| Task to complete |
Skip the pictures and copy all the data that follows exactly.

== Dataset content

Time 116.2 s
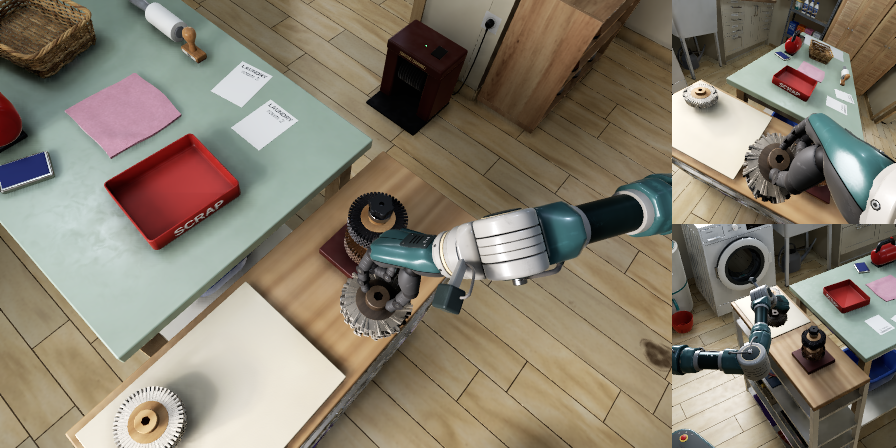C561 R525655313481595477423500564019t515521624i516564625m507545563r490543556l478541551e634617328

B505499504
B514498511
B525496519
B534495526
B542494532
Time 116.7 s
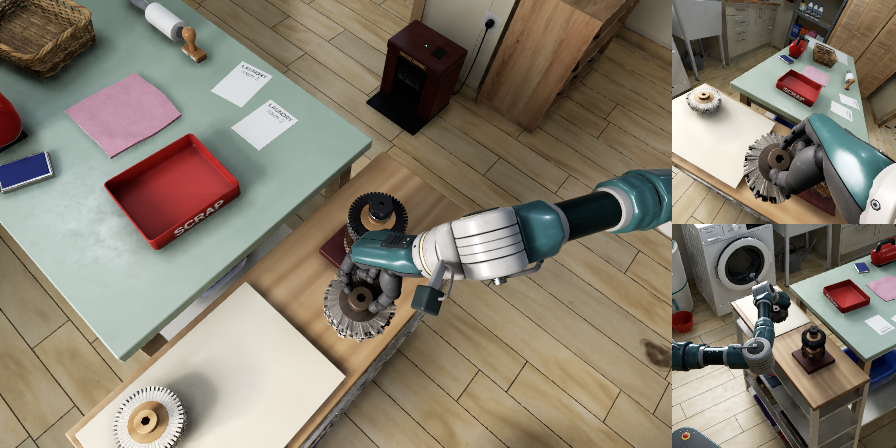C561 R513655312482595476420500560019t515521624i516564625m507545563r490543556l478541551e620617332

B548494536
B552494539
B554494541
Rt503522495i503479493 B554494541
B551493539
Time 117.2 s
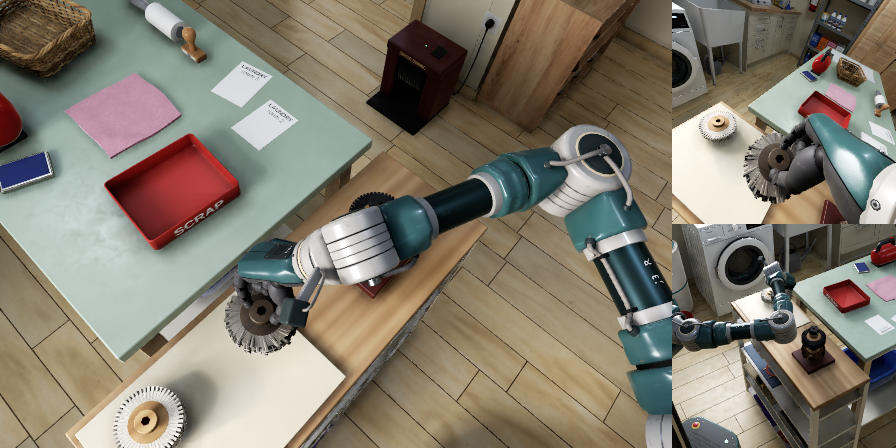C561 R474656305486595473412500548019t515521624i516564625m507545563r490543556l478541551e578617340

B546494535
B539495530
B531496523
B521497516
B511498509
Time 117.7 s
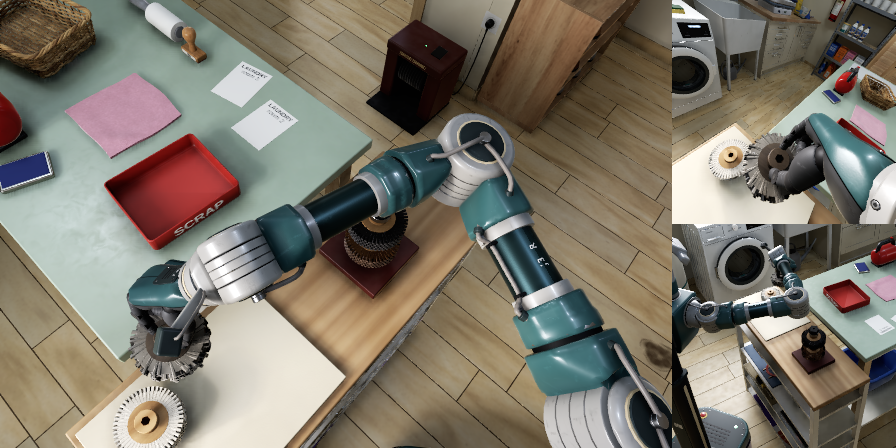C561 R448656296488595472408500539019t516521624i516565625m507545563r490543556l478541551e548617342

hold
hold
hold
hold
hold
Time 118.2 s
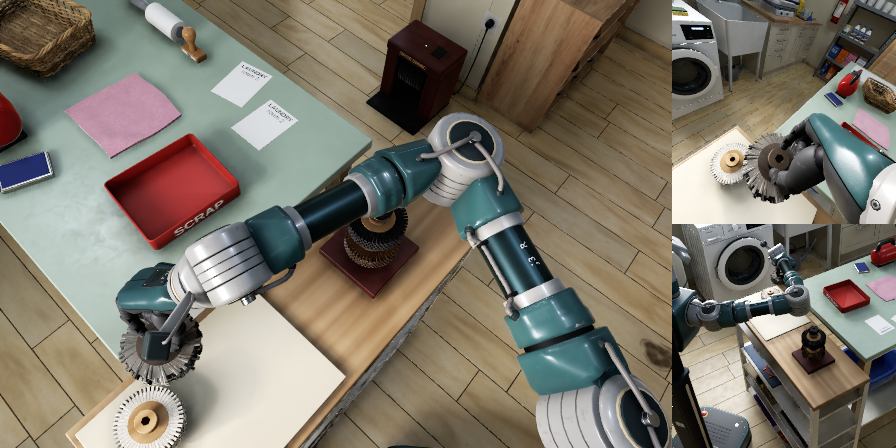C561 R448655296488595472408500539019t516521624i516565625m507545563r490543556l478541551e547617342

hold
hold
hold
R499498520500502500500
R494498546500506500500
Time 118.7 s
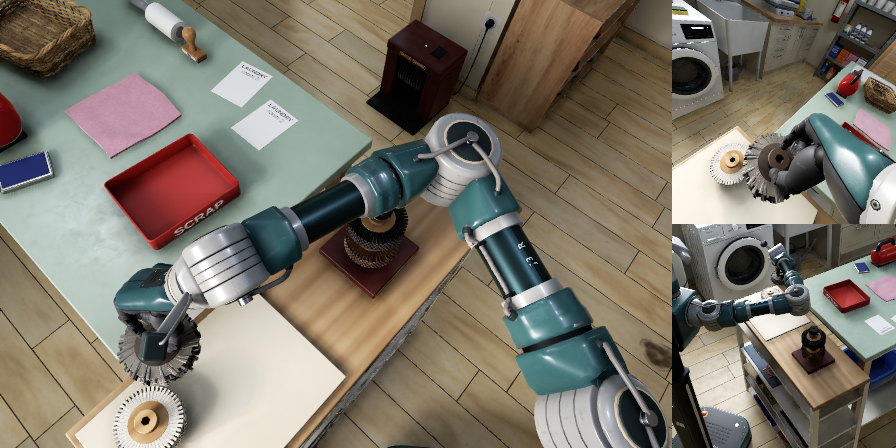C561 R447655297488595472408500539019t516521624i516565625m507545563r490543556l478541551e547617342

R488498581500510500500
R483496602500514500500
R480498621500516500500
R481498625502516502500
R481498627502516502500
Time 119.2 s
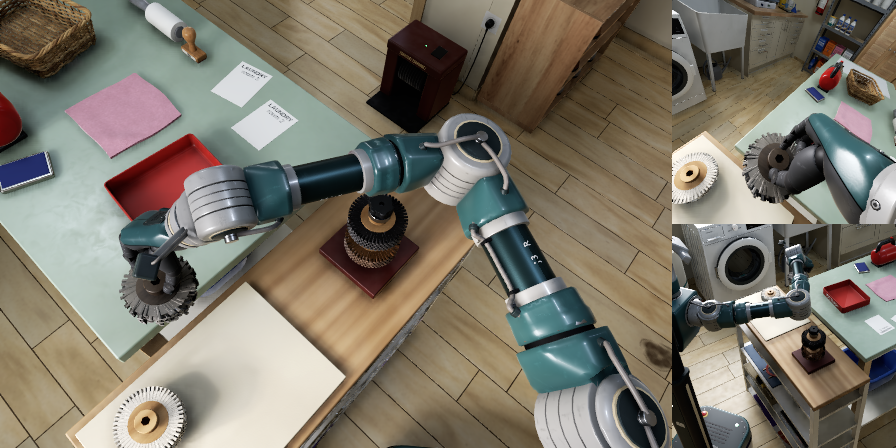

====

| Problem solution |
Time 116.2 s
C561 R525655313481595477423500564019t515521624i516564625m507545563r490543556l478541551e634617328

B505499504
B514498511
B525496519
B534495526
B542494532
Time 116.7 s
C561 R513655312482595476420500560019t515521624i516564625m507545563r490543556l478541551e620617332

B548494536
B552494539
B554494541
Rt503522495i503479493 B554494541
B551493539
Time 117.2 s
C561 R474656305486595473412500548019t515521624i516564625m507545563r490543556l478541551e578617340

B546494535
B539495530
B531496523
B521497516
B511498509
Time 117.7 s
C561 R448656296488595472408500539019t516521624i516565625m507545563r490543556l478541551e548617342

hold
hold
hold
hold
hold
Time 118.2 s
C561 R448655296488595472408500539019t516521624i516565625m507545563r490543556l478541551e547617342

hold
hold
hold
R499498520500502500500
R494498546500506500500
Time 118.7 s
C561 R447655297488595472408500539019t516521624i516565625m507545563r490543556l478541551e547617342

R488498581500510500500
R483496602500514500500
R480498621500516500500
R481498625502516502500
R481498627502516502500
Time 119.2 s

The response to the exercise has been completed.